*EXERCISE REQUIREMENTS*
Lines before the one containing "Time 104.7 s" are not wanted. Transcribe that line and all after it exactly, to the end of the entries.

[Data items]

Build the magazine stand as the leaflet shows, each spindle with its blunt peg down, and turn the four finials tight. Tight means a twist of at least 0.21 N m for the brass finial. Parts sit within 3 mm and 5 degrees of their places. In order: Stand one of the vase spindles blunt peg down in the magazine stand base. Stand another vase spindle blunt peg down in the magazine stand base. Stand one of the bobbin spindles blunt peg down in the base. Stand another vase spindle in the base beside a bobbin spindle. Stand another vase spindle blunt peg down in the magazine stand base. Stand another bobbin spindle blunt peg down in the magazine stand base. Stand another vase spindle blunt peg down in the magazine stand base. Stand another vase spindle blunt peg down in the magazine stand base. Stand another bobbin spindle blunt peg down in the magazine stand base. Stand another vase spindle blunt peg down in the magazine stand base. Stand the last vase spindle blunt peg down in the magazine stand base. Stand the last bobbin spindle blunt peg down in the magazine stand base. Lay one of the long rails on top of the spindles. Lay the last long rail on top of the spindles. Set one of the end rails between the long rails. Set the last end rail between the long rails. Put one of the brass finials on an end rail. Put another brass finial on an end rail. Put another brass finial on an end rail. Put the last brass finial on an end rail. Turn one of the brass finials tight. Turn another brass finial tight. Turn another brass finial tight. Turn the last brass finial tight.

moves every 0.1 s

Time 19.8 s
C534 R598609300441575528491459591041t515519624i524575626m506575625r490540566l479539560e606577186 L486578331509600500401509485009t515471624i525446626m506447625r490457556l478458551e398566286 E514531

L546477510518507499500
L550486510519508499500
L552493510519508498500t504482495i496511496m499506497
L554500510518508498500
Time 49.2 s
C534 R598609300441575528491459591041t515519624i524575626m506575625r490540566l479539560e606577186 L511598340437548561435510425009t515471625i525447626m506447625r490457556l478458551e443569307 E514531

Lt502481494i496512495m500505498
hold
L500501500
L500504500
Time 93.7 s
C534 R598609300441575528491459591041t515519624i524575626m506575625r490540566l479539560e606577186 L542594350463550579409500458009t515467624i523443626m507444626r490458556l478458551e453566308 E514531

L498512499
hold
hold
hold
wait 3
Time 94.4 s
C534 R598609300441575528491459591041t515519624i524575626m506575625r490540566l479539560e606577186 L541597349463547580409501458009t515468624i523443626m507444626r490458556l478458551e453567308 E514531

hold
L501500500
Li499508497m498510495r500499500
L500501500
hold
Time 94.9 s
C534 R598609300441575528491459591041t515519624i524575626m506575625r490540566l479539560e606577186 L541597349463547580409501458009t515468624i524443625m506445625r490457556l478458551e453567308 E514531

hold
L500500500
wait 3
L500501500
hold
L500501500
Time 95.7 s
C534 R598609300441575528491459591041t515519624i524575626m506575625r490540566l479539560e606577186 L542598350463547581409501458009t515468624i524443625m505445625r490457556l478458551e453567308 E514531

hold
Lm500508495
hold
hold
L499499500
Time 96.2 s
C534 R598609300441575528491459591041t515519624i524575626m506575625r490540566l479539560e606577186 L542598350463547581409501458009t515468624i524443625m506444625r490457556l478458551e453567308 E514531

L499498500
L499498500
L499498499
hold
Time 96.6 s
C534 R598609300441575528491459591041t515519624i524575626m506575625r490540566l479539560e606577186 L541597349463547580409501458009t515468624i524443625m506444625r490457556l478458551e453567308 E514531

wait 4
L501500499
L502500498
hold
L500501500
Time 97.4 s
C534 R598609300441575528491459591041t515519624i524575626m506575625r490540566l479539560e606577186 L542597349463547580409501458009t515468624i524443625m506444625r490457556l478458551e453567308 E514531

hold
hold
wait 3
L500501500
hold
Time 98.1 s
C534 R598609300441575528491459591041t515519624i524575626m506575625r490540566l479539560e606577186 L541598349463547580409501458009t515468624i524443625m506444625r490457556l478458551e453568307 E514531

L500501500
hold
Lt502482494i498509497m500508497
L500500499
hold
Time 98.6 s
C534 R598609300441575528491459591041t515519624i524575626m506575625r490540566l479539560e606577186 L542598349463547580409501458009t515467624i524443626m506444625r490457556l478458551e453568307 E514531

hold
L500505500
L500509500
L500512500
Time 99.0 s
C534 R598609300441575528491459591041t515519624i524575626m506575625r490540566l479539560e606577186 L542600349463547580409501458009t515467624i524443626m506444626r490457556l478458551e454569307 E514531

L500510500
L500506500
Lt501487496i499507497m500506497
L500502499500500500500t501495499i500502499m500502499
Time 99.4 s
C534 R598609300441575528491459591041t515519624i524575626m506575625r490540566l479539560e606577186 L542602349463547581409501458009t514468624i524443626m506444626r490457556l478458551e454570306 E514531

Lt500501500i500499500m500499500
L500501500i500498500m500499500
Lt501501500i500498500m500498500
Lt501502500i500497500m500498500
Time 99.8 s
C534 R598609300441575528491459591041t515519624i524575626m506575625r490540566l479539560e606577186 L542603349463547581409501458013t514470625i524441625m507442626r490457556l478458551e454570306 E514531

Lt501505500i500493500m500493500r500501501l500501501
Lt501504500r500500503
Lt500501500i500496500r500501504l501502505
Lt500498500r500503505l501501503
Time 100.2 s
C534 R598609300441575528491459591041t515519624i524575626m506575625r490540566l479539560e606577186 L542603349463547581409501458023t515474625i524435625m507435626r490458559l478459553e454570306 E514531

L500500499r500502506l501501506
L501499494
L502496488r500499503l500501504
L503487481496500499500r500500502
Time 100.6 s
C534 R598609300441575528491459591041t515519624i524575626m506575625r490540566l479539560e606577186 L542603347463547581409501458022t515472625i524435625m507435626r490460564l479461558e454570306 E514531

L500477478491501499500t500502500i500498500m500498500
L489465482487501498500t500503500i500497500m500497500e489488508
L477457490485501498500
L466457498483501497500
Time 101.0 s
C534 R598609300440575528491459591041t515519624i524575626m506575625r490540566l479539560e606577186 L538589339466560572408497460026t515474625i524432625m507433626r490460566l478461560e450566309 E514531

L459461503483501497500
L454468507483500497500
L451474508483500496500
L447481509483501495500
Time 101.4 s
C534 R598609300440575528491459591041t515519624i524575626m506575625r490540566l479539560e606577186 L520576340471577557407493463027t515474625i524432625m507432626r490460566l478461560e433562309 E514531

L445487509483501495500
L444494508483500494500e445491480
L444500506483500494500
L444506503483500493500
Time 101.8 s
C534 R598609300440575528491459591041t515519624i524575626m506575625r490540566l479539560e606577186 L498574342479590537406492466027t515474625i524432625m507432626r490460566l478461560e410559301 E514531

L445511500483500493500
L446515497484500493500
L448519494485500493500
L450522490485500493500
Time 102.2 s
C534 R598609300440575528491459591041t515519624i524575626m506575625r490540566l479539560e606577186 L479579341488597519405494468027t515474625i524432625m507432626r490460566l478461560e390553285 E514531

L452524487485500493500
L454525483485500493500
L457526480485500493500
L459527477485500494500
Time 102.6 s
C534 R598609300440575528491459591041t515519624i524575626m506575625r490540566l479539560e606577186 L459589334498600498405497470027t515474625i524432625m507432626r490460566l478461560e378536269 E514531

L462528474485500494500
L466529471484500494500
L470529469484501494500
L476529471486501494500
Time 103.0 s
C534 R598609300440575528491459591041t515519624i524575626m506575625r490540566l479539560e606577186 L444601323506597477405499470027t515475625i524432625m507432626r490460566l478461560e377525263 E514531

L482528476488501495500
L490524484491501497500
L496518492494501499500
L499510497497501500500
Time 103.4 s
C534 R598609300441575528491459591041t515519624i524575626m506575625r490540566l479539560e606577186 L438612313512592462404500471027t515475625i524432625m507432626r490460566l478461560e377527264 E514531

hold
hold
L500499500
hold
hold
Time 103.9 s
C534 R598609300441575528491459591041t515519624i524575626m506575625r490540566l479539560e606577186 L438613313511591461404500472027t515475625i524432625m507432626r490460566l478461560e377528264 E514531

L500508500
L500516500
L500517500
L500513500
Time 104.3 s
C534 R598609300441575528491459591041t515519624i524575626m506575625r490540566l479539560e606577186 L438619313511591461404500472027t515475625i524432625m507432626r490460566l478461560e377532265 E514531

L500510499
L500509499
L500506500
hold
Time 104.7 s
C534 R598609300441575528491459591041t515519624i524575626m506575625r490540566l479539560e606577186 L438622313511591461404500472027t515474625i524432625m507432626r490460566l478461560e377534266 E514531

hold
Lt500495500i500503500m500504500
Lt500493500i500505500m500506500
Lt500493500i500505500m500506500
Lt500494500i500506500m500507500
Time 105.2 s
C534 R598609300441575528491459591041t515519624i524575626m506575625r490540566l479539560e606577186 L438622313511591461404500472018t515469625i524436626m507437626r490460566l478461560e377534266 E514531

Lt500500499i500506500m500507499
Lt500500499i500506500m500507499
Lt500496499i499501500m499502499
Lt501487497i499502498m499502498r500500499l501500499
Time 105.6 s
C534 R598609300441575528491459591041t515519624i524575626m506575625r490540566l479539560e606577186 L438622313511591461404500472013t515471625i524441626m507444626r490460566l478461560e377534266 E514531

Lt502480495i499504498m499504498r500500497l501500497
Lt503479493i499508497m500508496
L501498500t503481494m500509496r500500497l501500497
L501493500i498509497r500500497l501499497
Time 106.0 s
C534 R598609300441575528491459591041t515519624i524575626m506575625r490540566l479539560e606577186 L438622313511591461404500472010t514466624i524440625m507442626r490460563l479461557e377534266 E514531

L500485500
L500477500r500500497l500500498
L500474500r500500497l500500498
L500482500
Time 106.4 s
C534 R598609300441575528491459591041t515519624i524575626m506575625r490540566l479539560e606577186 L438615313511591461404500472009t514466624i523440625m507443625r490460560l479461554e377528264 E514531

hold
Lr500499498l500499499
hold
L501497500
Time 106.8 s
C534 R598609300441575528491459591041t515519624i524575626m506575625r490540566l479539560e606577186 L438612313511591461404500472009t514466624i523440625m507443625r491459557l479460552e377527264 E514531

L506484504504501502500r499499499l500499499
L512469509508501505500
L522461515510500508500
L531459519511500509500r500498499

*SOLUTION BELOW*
Time 104.7 s
C534 R598609300441575528491459591041t515519624i524575626m506575625r490540566l479539560e606577186 L438622313511591461404500472027t515474625i524432625m507432626r490460566l478461560e377534266 E514531

hold
Lt500495500i500503500m500504500
Lt500493500i500505500m500506500
Lt500493500i500505500m500506500
Lt500494500i500506500m500507500
Time 105.2 s
C534 R598609300441575528491459591041t515519624i524575626m506575625r490540566l479539560e606577186 L438622313511591461404500472018t515469625i524436626m507437626r490460566l478461560e377534266 E514531

Lt500500499i500506500m500507499
Lt500500499i500506500m500507499
Lt500496499i499501500m499502499
Lt501487497i499502498m499502498r500500499l501500499
Time 105.6 s
C534 R598609300441575528491459591041t515519624i524575626m506575625r490540566l479539560e606577186 L438622313511591461404500472013t515471625i524441626m507444626r490460566l478461560e377534266 E514531

Lt502480495i499504498m499504498r500500497l501500497
Lt503479493i499508497m500508496
L501498500t503481494m500509496r500500497l501500497
L501493500i498509497r500500497l501499497
Time 106.0 s
C534 R598609300441575528491459591041t515519624i524575626m506575625r490540566l479539560e606577186 L438622313511591461404500472010t514466624i524440625m507442626r490460563l479461557e377534266 E514531

L500485500
L500477500r500500497l500500498
L500474500r500500497l500500498
L500482500
Time 106.4 s
C534 R598609300441575528491459591041t515519624i524575626m506575625r490540566l479539560e606577186 L438615313511591461404500472009t514466624i523440625m507443625r490460560l479461554e377528264 E514531

hold
Lr500499498l500499499
hold
L501497500
Time 106.8 s
C534 R598609300441575528491459591041t515519624i524575626m506575625r490540566l479539560e606577186 L438612313511591461404500472009t514466624i523440625m507443625r491459557l479460552e377527264 E514531

L506484504504501502500r499499499l500499499
L512469509508501505500
L522461515510500508500
L531459519511500509500r500498499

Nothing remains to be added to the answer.